Davies felt pressure to remain true to the original character of Jo. In an interview with SFX he stated that he watched old episodes of the show "for the first time ever" in planning a story within the Doctor Who universe. He wanted to "preserve the absolute beauty of what Barry Letts and Terrance Dicks did" with Manning's last Doctor Who story, The Green Death. Manning was "surprised at how it all came back" and felt that Davies had "done a wonderful job of showing how Jo has developed over the years". She felt that Jo was still "the young and awestruck girl she was" but "tempered by experience and maturity." Davies expressed his contention that the character had been left "with the promise of happiness, of adventure, of love and joy" and it would be wrong to interfere with that.

===Tales of the Tardis (2023)===
Drawn into a Memory Tardis, Jo reunites with Clyde Langer (Daniel Anthony), whom she met during her appearance on The Sarah Jane Adventures, to discuss her time with the Doctor and the events of The Three Doctors, comparing her friendship with the Third Doctor to Clyde's with Sarah Jane Smith.

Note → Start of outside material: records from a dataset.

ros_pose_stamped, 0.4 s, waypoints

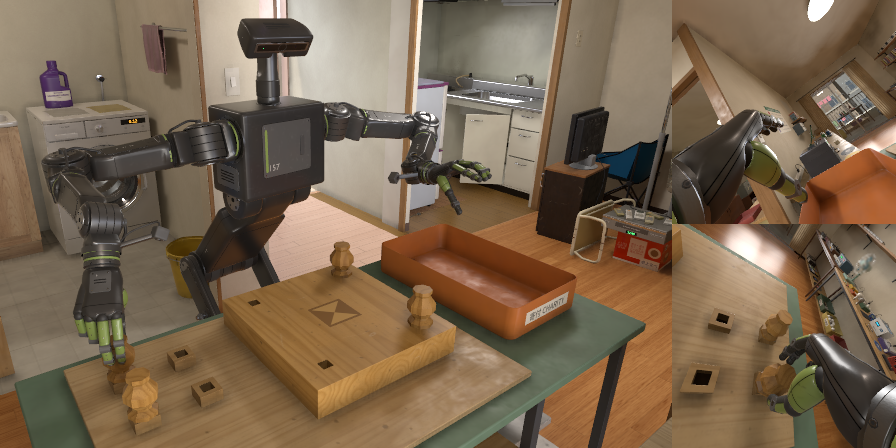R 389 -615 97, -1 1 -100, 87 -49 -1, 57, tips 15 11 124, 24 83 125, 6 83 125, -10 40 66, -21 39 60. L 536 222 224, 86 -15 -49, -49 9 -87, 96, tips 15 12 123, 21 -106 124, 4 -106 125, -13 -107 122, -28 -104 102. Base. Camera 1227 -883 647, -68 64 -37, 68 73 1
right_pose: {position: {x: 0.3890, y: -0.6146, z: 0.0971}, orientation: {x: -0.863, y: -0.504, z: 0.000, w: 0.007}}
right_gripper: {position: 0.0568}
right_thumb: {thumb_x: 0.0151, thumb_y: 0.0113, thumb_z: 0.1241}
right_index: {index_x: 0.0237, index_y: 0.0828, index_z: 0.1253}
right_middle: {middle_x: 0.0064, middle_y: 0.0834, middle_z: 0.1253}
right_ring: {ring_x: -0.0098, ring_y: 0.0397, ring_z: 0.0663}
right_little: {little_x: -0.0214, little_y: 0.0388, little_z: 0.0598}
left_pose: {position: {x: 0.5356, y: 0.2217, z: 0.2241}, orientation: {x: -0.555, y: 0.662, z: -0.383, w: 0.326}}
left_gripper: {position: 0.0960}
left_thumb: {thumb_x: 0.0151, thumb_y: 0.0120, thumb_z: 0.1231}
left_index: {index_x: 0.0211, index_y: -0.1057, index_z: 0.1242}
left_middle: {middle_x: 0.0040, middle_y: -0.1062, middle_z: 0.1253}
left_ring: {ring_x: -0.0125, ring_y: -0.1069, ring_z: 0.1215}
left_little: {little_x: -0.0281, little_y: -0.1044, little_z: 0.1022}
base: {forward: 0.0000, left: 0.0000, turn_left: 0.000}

The off-screen voice of Stewart Bevan at the end of the episode suggests Jo's late husband Cliff has now joined her.

==Media impact and reception==

In his 2005 book, Inside the Tardis: The Worlds of Doctor Who, James Chapman described Jo as a reversion to "the screaming bimbo type" as a "well-meaning but accident prone dolly bird". He claims however, that Manning's "engaging personality and 'kooky' sex appeal... made her one of the most popular Doctor Who companions". The character remains remembered for this sex appeal, particularly in light of a naked photoshoot in the magazine Girl Illustrated with a Dalek prop which Chapman states "gave her an extra-diegetic significance in the popular history of Doctor Who". Lester Haines from the British technology news and opinion website, The Register, stated in light of a similar (clothed) photoshoot Kylie Minogue did in 2007 to promote her role as Astrid Peth that she was "unlikely to replace Katy Manning in veteran fans' affections".

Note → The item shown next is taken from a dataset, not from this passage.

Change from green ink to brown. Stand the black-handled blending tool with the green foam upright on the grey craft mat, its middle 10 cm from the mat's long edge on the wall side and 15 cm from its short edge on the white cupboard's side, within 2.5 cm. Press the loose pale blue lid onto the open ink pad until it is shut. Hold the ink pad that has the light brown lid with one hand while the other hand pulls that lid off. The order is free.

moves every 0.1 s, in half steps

In an online poll conducted by the Radio Times in 2010, with over 3,000 participants, Jo was voted the ninth most popular companion out of forty-eight options. Gavin Fuller of The Daily Telegraph listed Jo as the eighth best companion in Doctor Who history, describing her as a "perfect foil" and "insanely loyal". He additionally felt that she and the Third Doctor had "one of the warmest Doctor-companion pairings of the original series, as clearly seen in her leaving scene". In 2011, Mark Harrison of Den of Geek listed the character's exit as the third greatest companion farewell scene, stating it to be "the most emotional in Jon Pertwee's era" and "a bittersweet exit for one of the most popular companions." Will Salmon of SFX similarly listed Jo's departure as the fourth greatest farewell, noting how it was the first time the Doctor was "truly upset" since leaving Susan. Russell T. Davies believed that emotional moments such as Jo's departure were strongly defined in Doctor Who original 1963–89 run; being "so memorable [to fans] simply because they are the only tiny emotional moments in the entire output".

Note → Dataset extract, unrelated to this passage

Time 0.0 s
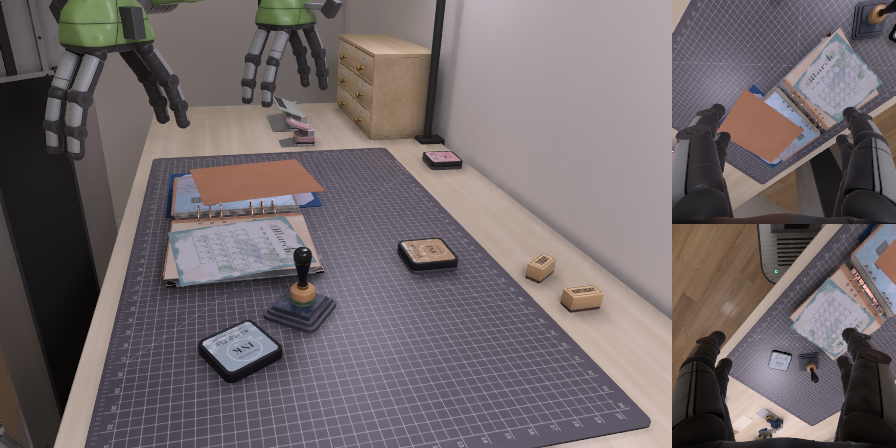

Fraser McAlpine, reviewing Jo's appearances as companion for BBC America's Anglophenia blog felt to succeed as a foil to the "aloof" Third Doctor, having "the charm of nowadays on her side". He felt that Manning portrayed Jo's "mixed up innocence beautifully" and felt that her departure illustrated the Doctor's innate loneliness. The A.V. Clubs Christopher Bahn stated that Jo was "one of [his] favorites", but that, despite her "sweet and daffy charm", she was "a big step backwards" from her predecessor Liz Shaw in terms of pairing the Doctor with someone equal. Discussing Jo's return in The Sarah Jane Adventures serial Death of the Doctor, Ian Berriman of SFX magazine thought that "Davies nails the character the moment she walks through the door – clumsy, babbling, sweet-natured". He felt that "It's really good to have her back" and stated the interaction between Jo and Sarah Jane to be "a treat".